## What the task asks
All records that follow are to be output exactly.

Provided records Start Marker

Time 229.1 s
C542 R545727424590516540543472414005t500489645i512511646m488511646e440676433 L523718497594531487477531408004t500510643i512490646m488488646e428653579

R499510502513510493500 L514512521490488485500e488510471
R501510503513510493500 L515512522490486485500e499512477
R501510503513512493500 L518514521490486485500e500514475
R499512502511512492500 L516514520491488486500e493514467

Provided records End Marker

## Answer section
Time 229.1 s
C542 R545727424590516540543472414005t500489645i512511646m488511646e440676433 L523718497594531487477531408004t500510643i512490646m488488646e428653579

R499510502513510493500 L514512521490488485500e488510471
R501510503513510493500 L515512522490486485500e499512477
R501510503513512493500 L518514521490486485500e500514475
R499512502511512492500 L516514520491488486500e493514467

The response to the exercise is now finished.